Das leituras e literatices

Continuo acreditando ser o homem a maior invenção de todos os tempos.  Tenho  na máxima conta a Sabedoria que nos faz habitar em três tomos: corpo, alma e espírito. Uma pena e tanto que o sentido que damos para o homem o revele como máquina insensível e  plenamente satisfeito com o conhecer apenas em superfície. O pior é que adotamos passivamente para nós essa noção de ser. Ao longo da história da humanidade, em algum percurso desse caminho, fomos desistindo do ser EU. Deixamos colonizar nossos gostos e preferências de tal modo que nem sabemos mais como agir livremente. Hoje, como reverbera pulsante a composição clara do ser, pensar e fazer humano nos versos de Drummond.
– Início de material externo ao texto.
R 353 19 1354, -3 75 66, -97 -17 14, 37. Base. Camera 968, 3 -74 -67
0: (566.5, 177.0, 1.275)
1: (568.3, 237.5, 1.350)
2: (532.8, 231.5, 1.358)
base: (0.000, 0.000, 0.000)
“(..)Com que inocência demito-me de ser
Eu que antes era e me sabia
Tão diverso de outros, tão mim mesmo,
Ser pensante sentinte e solitário
Com outros seres diversos e conscientes
De sua humana, invencível condição.
Agora sou anúncio
Ora vulgar ora bizarro.
(…)Onde terei jogado fora
Meu gosto e capacidade de escolher,
Minhas idiossincrasias tão pessoais,
Tão minhas que no rosto se espelhavam
E cada gesto, cada olhar
Cada vinco da roupa
Resumia uma estética.
Hoje, sou costurado,
Sou tecido,
Sou gravado de forma universal,
Saio da estamparia, não de casa,
Da vitrine me tiram, recolocam,
Objeto pulsante mas objeto
Que se oferece como signo dos outros
Objetos estáticos, tarifados.
Por me ostentar assim, tão orgulhoso
De ser não eu, mas artigo industrial,
Peço que meu nome retifiquem.
Já não me convém o título de homem.
Meu nome novo é Coisa.
Eu sou a Coisa, coisamente.

(Carlos Drummond de Andrade)

O homem se desumaniza por não saber-se em essência. De fato, recusamos a reconhecer nossa ignorância infinita. E tornamos inextinguível aquilo que, por excelência, é limitado e perecível: o conhecimento.  Não raro, pensamos ser essa uma época fértil em conhecimento, farta em saber, mas tudo se parece arremedos do conhecimento; como se o víssemos pelo espelho.  Ô época pretensiosa, essa! Livros e livros digitalizados no google books para pouca sede de saber e tempo mal gerido. Do que sobra, ou seja, no tempo em que cabe a minha vida, não dou conta nem dos poucos livros que acumulo na estante de casa. Mas, não falo aqui de uma corrida contra o tempo para ler, a toque de caixa, todos os livros que compro. Pois, de que adiantam as palavras em mente empoeirada; que ao lê-las acaba mesmo é por não fazê-lo pela simples incapacidade de compreender e interpretar o mundo?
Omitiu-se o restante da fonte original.